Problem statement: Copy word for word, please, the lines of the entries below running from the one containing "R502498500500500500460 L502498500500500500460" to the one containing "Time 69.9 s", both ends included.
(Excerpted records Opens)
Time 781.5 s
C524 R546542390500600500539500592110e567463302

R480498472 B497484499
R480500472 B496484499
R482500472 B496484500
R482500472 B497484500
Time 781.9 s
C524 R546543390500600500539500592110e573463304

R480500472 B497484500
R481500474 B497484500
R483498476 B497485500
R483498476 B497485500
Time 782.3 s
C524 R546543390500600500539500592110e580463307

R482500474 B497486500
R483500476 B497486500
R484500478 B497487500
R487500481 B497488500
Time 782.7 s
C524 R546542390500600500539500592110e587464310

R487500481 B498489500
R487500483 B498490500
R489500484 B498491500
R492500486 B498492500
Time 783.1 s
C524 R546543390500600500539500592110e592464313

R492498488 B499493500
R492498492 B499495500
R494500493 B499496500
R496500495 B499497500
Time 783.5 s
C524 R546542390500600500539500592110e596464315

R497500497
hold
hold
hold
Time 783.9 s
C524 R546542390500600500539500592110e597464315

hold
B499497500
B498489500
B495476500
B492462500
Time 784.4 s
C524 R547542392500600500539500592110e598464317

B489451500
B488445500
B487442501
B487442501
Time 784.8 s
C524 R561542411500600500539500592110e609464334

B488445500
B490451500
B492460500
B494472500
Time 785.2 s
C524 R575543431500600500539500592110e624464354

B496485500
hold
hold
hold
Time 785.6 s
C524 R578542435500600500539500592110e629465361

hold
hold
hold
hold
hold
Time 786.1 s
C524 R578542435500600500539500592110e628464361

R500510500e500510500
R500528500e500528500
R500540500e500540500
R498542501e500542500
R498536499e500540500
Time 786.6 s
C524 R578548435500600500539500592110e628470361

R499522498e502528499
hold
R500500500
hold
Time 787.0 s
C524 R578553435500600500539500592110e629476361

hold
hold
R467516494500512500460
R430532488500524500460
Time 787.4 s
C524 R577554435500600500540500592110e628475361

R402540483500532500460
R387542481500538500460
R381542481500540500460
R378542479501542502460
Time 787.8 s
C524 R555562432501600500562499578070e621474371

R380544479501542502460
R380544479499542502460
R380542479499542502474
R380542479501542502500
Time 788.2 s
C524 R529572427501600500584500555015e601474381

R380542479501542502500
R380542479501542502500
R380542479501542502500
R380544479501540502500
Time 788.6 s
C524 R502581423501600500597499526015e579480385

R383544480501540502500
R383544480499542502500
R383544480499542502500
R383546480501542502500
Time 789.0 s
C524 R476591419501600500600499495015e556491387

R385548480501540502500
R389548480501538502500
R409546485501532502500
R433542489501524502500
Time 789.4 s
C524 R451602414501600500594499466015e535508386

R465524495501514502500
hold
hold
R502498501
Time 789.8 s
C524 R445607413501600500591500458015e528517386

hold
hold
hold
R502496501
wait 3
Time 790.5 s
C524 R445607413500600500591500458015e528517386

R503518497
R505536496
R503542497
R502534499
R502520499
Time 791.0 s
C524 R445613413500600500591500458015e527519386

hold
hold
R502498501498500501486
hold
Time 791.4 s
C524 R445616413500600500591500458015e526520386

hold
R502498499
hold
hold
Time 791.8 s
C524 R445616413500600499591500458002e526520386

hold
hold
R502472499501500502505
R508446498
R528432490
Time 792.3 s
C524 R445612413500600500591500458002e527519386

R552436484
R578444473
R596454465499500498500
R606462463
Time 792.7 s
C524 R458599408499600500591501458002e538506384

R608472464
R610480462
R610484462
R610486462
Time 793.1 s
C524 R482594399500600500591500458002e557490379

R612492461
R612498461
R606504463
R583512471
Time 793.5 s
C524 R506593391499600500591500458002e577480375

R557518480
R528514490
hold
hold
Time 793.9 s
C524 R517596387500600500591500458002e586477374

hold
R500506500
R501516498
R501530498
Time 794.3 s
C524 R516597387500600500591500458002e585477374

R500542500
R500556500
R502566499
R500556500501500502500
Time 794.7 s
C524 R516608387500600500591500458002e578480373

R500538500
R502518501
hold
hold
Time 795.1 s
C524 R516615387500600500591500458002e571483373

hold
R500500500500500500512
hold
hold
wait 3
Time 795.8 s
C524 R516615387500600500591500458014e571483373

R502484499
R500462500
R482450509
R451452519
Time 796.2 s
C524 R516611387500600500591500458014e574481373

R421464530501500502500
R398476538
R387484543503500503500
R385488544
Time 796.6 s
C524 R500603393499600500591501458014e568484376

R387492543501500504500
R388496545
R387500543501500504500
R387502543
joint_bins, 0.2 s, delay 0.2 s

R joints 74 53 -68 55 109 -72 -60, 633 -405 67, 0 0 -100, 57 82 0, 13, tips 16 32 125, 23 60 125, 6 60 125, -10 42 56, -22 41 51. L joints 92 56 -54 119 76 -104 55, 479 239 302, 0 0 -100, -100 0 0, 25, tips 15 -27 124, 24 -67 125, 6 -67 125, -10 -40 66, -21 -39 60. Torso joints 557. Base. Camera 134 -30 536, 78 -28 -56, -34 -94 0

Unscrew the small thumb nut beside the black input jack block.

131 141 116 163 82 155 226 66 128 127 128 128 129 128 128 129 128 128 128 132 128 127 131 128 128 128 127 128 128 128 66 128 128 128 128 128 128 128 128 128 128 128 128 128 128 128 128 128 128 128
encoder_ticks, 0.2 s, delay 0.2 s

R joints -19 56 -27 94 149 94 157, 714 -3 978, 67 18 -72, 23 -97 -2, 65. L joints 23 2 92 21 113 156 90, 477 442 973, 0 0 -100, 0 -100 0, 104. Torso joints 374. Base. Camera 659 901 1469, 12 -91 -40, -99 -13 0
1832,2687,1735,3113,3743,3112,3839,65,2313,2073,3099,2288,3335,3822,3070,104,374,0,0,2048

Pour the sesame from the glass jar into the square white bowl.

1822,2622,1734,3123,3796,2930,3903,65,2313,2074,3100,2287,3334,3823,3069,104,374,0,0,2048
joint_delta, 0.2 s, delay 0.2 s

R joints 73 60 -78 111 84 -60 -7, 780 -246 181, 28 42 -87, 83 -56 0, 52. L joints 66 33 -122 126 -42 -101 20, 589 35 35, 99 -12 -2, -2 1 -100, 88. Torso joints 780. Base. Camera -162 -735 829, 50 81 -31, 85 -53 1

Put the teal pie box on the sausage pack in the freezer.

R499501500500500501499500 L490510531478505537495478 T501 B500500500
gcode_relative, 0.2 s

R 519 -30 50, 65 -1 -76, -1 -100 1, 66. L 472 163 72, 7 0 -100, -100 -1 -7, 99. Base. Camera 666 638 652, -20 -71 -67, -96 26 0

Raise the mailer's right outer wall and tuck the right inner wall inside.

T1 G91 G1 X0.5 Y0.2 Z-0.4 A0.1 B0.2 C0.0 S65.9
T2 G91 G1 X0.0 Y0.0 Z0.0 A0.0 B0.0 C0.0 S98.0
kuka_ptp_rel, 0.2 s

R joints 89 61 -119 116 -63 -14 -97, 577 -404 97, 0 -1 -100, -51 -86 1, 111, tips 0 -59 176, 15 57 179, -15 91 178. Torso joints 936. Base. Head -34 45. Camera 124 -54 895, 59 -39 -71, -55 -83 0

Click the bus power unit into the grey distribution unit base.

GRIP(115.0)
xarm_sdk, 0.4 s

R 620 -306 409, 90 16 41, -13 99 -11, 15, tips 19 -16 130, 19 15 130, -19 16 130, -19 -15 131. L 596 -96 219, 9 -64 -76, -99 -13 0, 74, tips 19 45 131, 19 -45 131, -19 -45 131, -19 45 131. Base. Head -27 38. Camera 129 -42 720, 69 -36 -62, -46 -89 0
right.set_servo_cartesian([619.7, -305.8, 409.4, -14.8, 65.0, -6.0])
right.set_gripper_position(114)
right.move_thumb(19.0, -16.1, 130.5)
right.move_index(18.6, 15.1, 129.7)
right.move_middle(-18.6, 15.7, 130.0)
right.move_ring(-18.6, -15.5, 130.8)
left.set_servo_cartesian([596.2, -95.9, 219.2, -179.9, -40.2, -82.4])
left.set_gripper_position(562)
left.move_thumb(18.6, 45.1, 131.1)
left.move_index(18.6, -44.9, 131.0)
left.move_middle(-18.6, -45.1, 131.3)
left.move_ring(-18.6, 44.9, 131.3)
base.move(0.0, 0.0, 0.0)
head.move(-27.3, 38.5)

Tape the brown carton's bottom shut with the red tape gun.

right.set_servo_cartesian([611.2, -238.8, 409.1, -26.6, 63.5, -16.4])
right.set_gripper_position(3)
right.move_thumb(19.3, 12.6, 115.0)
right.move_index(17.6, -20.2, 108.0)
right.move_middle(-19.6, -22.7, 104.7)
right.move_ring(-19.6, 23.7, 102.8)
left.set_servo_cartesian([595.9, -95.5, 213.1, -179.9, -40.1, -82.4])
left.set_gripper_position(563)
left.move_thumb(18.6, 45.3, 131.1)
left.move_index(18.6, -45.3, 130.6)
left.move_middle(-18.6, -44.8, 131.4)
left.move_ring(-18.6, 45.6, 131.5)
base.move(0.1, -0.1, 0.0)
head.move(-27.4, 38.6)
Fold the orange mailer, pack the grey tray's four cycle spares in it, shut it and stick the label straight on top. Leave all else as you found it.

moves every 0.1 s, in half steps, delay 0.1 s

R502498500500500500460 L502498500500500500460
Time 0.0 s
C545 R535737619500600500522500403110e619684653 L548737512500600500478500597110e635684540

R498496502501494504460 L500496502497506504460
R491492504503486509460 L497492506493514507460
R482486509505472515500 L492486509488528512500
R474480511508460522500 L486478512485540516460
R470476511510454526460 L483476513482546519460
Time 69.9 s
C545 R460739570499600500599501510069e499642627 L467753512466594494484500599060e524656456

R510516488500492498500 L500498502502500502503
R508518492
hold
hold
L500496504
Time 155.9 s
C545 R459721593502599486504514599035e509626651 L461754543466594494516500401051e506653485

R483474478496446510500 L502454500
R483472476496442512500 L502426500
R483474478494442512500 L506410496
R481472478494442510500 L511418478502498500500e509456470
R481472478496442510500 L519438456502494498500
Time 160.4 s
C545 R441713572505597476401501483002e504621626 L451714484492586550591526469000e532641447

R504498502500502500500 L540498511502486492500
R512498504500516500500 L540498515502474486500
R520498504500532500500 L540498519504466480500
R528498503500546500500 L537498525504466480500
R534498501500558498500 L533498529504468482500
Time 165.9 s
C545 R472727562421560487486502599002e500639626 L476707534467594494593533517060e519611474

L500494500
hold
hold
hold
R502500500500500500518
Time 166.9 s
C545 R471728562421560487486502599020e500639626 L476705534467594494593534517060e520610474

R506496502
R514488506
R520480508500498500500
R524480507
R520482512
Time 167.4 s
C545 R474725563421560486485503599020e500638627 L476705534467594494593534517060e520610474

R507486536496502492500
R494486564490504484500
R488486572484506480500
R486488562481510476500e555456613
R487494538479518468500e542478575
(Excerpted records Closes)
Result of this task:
R502498500500500500460 L502498500500500500460
Time 0.0 s
C545 R535737619500600500522500403110e619684653 L548737512500600500478500597110e635684540

R498496502501494504460 L500496502497506504460
R491492504503486509460 L497492506493514507460
R482486509505472515500 L492486509488528512500
R474480511508460522500 L486478512485540516460
R470476511510454526460 L483476513482546519460
Time 69.9 s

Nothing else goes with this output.